Sicché, non vi è programma di salvezza, di beneficio continuando come nel presente. Allora, perché continuare? Sull’inflazione avremo quasi certamente pestiferi esiti e non esclusivamente per le merci, ma caduta delle azioni, accrescimento degli interessi da corrispondere alle emissioni pubbliche, differenziale, se poi la moneta europea verrà scantonata, devalorizzata la situazione si danneggerà massimamente, coloro che vivono e sopravvivono di reddito fisso si impoveriranno di brutto, la domanda patirà, non dico che avverrà se i tassi saranno sospinti. Insomma, buio.

Potrei aggiungere la questione pandemica, se verrà affrontata come ragione per chiudere ne avremo i problemi avuti. Perché questa esposizione al negativo del resto nota a ogni cittadino? Perché non possiamo fare politica come la stiamo facendo! Non siamo in un periodo normale. A momenti di eccezione occorre rispondere con apporti eccezionali. Occorre un radicale cambiamento di prospettiva vitalistica, una propulsione politica che attinga non solo ai partiti e ai parlamenti ma direttamente al popolo e da parte di personalità che abbiano il carisma della salvezza nazionale (esiste). Certo, gli organismi di mediazione li abbiamo e devono operare ma vanno accesi non rendersi ritualismi burocratici.

Nei casi come gli attuali le mediazioni (partiti, sindacati, organismi rappresentativi) vanno infiammati in scopi di salvezza dentro i quali vibri la volontà nazionale di salvarsi, con tutto l’impegno del più remoto cittadino. È la Nazione intera che deve essere coinvolta non soltanto organismi rappresentativi. Il popolo!
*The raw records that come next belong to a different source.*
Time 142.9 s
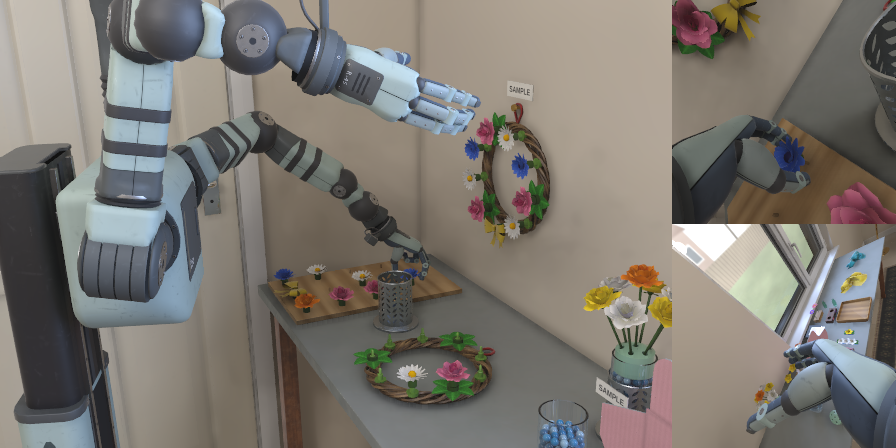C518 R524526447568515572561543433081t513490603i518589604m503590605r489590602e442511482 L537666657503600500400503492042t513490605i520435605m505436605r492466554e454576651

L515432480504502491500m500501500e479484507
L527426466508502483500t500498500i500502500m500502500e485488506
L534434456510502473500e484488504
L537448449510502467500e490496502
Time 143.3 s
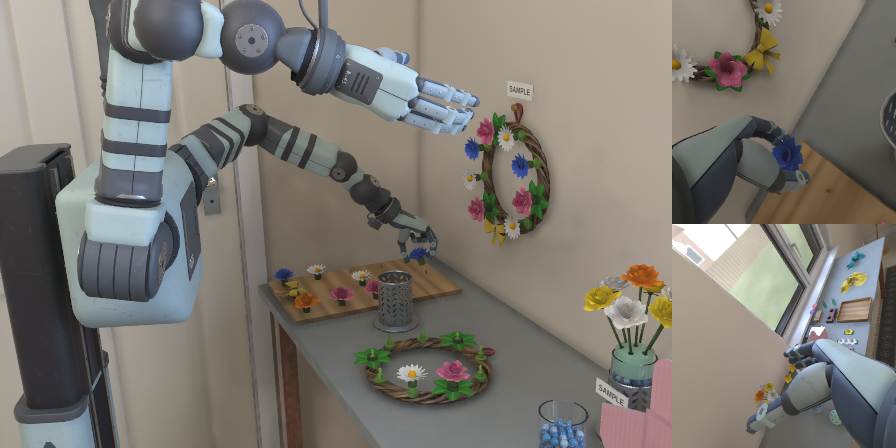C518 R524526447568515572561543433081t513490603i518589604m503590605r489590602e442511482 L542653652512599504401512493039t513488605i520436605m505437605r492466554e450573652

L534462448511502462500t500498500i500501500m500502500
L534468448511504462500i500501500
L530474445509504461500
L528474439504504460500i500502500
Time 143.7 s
Il Governo di unità nazionale non deve restringersi al governo di molti o tutti i partiti ma dell’apporto contributivo alla salvezza da parte di tutti i cittadini.

In casi come il nostro occorre la “volontà generale”, anche di un individuo capace di impersonarla (un Charles de Gaulle, un Winston Churchill). Il ritualismo odierno burocratizza la drammaticità. Occorre che il politico si avvinca alla Nazione in rapporto diretto, “personale”, magari rendendo presidente con poteri dilatati il presidente della Repubblica. Un presidente carismatico, altrimenti burocratizziamo la politica. E cessino le liturgie giuridiche di un’osservanza spenta. Che vale dirsi europeisti, atlantisti, bisogna percepire se l’ossequio all’europeismo, all’atlantismo ci salva. Non è che se l’Europa sbaglia essere fedeli e dirsi europeisti vale a priori. Troppo formalismo, bisogna suscitare una religione politica, entusiasmo di salvezza. I popoli hanno risorse oceaniche se credono nei loro esponenti. E sono coinvolti direttamente. Anzi, cercano uno scopo entusiasmante. Significa psicologizzare la politica, l’economia? Sì! Attingere agli spiriti vitali.
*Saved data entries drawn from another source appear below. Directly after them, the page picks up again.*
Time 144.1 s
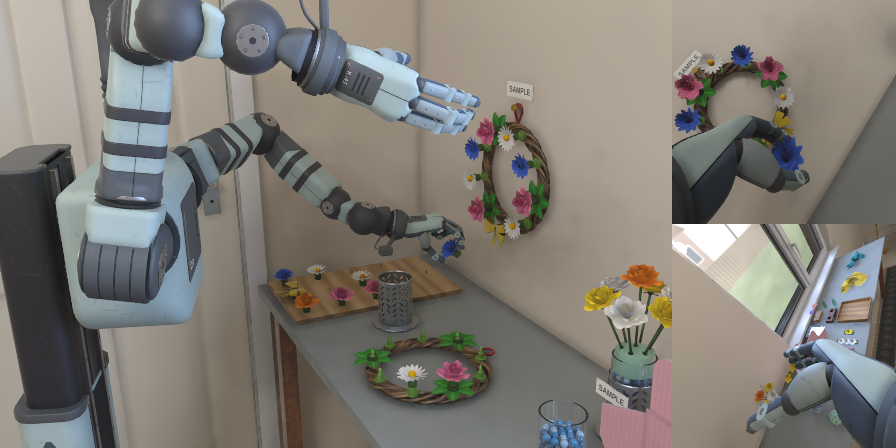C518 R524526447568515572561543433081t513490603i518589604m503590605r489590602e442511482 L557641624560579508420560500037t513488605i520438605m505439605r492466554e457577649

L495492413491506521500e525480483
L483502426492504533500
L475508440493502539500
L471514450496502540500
Alla fede, alla fiducia in chi governa. Questo non esclude la competenza nei vari territori, ma il governo dei competenti non muove un ramo. I grandi fini promanano da slanci di fede, per questo le religioni sono insuperabili. Non concepire la politica come fonte di sacrifici ma di entusiasmo umano (e nazionale). Non operazioni di soltanto di ragioneria, elargizione di denaro quasi che la politica si risolvesse con la collocazione del denaro ma uno scopo spirituale, etico, entro il quale porre l’abilità dell’economista, da sola inefficientissima. La politica non può ricondursi ai calcoli sulla spartizione del denaro. Del resto, fallisce squallidamente.
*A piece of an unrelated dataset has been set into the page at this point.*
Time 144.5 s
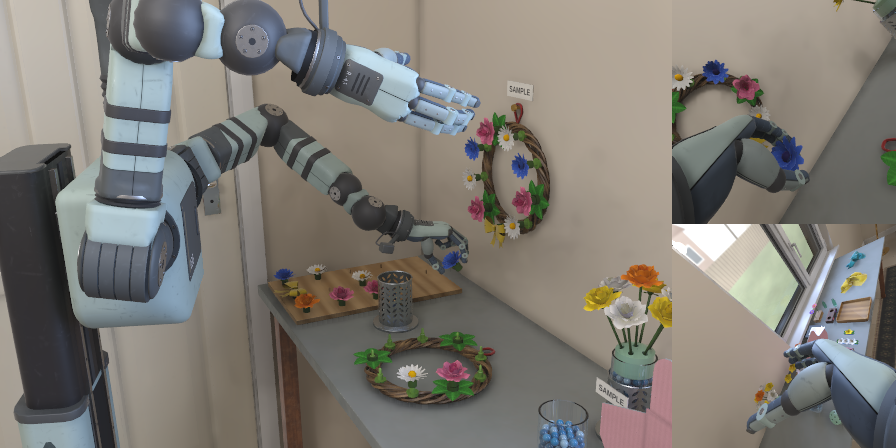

E non ci sono rischi per la libertà, per la democrazia. Un potere che attinge al popolo per salvarlo entusiasmandolo a tal fine è la democrazia in atto, non cerca di dominare altri ma di non soccombere. Se continuiamo come nel presente la società non vivrà politica se non come eseguita da professionisti in doppiopetto in saloni con l’aria condizionata. Occorre un vento etico. È romanticismo politico? Sarà, ma la politica con il pallottoliere e i ritualismi con il popolo fuori dalla porta non lo coinvolgerà. E vivremo situazioni che senza intesa tra popolo e rappresentanza potrebbero suscitare il marasma.

Bisogna coinvolgere fin da ora la Nazione a un progetto di salvezza, direttamente, dal presidente al popolo. Personalizzare il rapporto tra popolo e chi governa. Un patto anche emozionale. Quando la crisi e se la crisi si accentuerà l’esigenza di un rapporto tra un governante e il popolo si imporrà. Ma certo, se la situazione non fosse quale è non faremmo queste ipotesi! La facciamo, la faccio perché t(r)emo che possa continuare come nel presente!